Ensemble Methods - Random Forests and Boosting
Week 6| Lesson 3.1
LEARNING OBJECTIVES
After this lesson, you will be able to:
- Explain what a Random Forest is and how it is different from Bagging of Decision trees
- Explain what Extra Trees models are
- Apply both techniques to classification
- Describe Boosting and how it differs from Bagging
- Apply Adaboost and Gradient Boosting to classification problems
STUDENT PRE-WORK
Before this lesson, you should already be able to:
- Perform a classification using decision trees
- Describe how bagging works and use it in scikit learn
INSTRUCTOR PREP
Before this lesson, instructors will need to:
- Read in / Review any dataset(s) & starter/solution code
- Generate a brief slide deck
- Prepare any specific materials
- Provide students with additional resources
LESSON GUIDE
TIMING | TYPE | TOPIC |
---|---|---|
5 min | Opening | Opening |
25 min | Introduction | Intro to Random Forest |
20 min | Guided-practice | Guided Practice: Random Forest and ExtraTrees in Scikit Learn |
15 min | Introduction | Intro to Boosting |
15 min | Ind-practice | Independent Practice: Ada Boost and Gradient Boosting Classifier |
5 min | Conclusion | Conclusion |
Opening (5 mins)
Check: What happens when you combine bagging with decision trees? Recall some observations from the past labs and lessons.
Answer: generally performance improves
Today we will learn about random forests, which are essentially a variation of the bagging + decision tree model. We will also learn about a different ensemble technique called boosting and we will compare it with bagging.
Intro to Random Forest (25 min)
Random Forests are some of the most widespread classifiers used. They are relatively simple to use because they require very few parameters to set and they perform pretty well. As we have seen, Decision Trees are very powerful machine learning models.
Check: What are the main advantages of decision trees?
Answer:
- fast
- non parametric
- scale independent
- ...
On the other hand Decision Trees have some limitations, in particular, trees that are grown very deep tend to learn highly irregular patterns: they overfit their training sets. Bagging helps mitigate this problem by exposing different trees to different sub-samples of the whole training set.
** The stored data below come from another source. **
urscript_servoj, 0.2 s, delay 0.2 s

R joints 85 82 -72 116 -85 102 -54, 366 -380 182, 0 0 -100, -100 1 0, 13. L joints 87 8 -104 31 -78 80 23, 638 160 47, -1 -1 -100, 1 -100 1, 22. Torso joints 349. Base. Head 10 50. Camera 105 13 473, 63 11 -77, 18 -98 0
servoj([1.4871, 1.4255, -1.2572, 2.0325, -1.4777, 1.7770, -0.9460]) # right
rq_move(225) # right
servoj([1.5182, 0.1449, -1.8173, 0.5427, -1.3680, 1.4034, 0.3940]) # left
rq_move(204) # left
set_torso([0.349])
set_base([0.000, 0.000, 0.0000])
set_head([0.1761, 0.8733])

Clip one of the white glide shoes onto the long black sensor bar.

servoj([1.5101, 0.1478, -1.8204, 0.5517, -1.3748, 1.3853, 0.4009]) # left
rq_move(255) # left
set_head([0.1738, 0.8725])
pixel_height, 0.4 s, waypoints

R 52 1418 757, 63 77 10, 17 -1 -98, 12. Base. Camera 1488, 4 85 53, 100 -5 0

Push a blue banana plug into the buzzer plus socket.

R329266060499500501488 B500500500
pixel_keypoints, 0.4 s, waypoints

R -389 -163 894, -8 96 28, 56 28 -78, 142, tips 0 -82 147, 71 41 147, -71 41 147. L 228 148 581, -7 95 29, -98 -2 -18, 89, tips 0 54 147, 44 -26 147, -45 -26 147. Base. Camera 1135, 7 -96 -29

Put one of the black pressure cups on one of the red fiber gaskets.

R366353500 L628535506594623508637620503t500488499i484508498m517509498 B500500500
Random forests are a further way of averaging multiple deep decision trees, trained on different parts of the same training set, with the goal of reducing the variance. This comes at the expense of a small increase in the bias and some loss of interpretability, but generally greatly boosts the performance of the final model.
Check: Describe how the bagging algorithm works:
Answer:
- sub sample with replacement
- train base models on subsamples
- combine prediction by average or majority vote
Random forests differ from bagging decision trees in only one way: they use a modified tree learning algorithm that selects, at each candidate split in the learning process, a random subset of the features. This process is sometimes called feature bagging. The reason for doing this is the correlation of the trees in an ordinary bootstrap sample: if one or a few features are very strong predictors for the response variable (target output), these features will be selected in many of the bagging base trees, causing them to become correlated. By selecting a random subset of the features at each split, we counter this correlation between base trees, strengthening the overall model.
Check: Recall what are the two properties base models must satisfy in order for bagging to work well.
Answer: base models must be:
- accurate: better than random guessing
- diverse: uncorrelated between one another
Typically, for a classification problem with $p$ features, $\sqrt{p}$ (rounded down) features are used in each split. For regression problems the inventors recommend $p/3$ (rounded down) with a minimum node size of 5 as the default.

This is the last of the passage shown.